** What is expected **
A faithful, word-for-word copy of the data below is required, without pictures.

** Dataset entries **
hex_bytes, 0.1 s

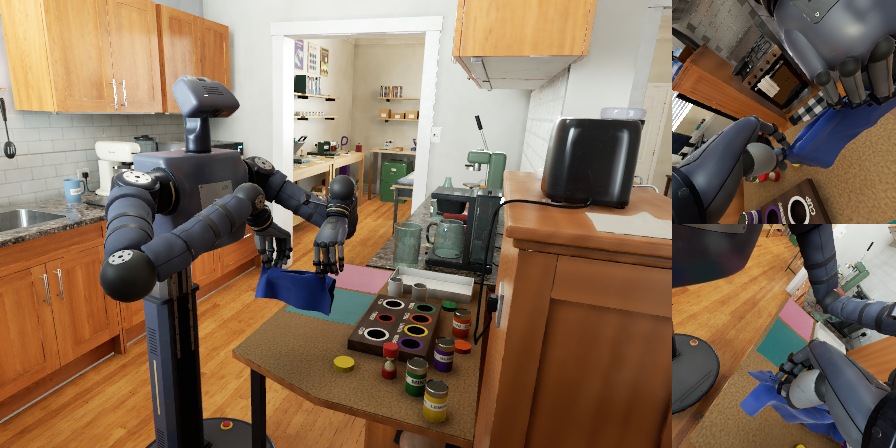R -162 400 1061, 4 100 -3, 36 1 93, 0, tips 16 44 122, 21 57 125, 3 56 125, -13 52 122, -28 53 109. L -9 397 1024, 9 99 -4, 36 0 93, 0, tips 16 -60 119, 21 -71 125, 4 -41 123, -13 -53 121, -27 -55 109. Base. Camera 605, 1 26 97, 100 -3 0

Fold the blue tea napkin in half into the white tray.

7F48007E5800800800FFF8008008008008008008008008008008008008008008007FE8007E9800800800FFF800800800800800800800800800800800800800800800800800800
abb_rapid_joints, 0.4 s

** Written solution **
hex_bytes, 0.1 s

R -162 400 1061, 4 100 -3, 36 1 93, 0, tips 16 44 122, 21 57 125, 3 56 125, -13 52 122, -28 53 109. L -9 397 1024, 9 99 -4, 36 0 93, 0, tips 16 -60 119, 21 -71 125, 4 -41 123, -13 -53 121, -27 -55 109. Base. Camera 605, 1 26 97, 100 -3 0

Fold the blue tea napkin in half into the white tray.

7F48007E5800800800FFF8008008008008008008008008008008008008008008007FE8007E9800800800FFF800800800800800800800800800800800800800800800800800800
abb_rapid_joints, 0.4 s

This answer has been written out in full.